Agent Evaluation
Measuring whether an agent actually works — much harder than evaluating a model, and the reason agent demos and agent products are different things.
When not to use it
- (The question is which evaluation to distrust.)*
- Single-run demos. Agents are stochastic. One success is not a measurement.
- Per-step accuracy as end-to-end. It's the number that looks fine and doesn't mean anything.
- Simulation results as production evidence. The sandbox is not the world, and it flatters.
- LLM-judge scores on reasoning quality. Known biases, and a model grading a model is circular.
Reach for something else instead
- Your own thirty tasks — real, from your use case, with checkable outcomes. Worth more than every leaderboard.
- Executable success criteria — tests that pass. If you can arrange it, arrange it.
- Human review of trajectories — expensive, and the only honest way to judge process.
- Shadow deployment — run alongside a human, compare. Slow, and it's the real answer.
Sources & further reading
- Jimenez et al. (2023), SWE-bench: Can Language Models Resolve Real-World GitHub Issues? — executable success on real repositories; the honest benchmark.

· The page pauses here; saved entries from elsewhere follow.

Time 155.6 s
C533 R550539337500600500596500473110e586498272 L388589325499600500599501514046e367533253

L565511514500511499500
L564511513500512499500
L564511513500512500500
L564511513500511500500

- Liu et al. (2023), AgentBench: Evaluating LLMs as Agents — the multi-environment attempt, and its measurement difficulties.
- Zheng et al. (2023), Judging LLM-as-a-Judge with MT-Bench and Chatbot Arena — the biases in using a model to grade a model.
Primary sources, listed so you can check the claims on this page rather than take them on trust.
Where people go wrong
- Not measuring variance. Ten runs of the same task tells you what one run cannot.
- Reporting outcome without cost or step count. An agent succeeding in forty steps is failing.
- Believing benchmark numbers on public benchmarks. They're in training data now.
- Using an LLM judge for trajectory quality without acknowledging the circularity.
- Treating a demo as evidence. It was chosen; your task wasn't.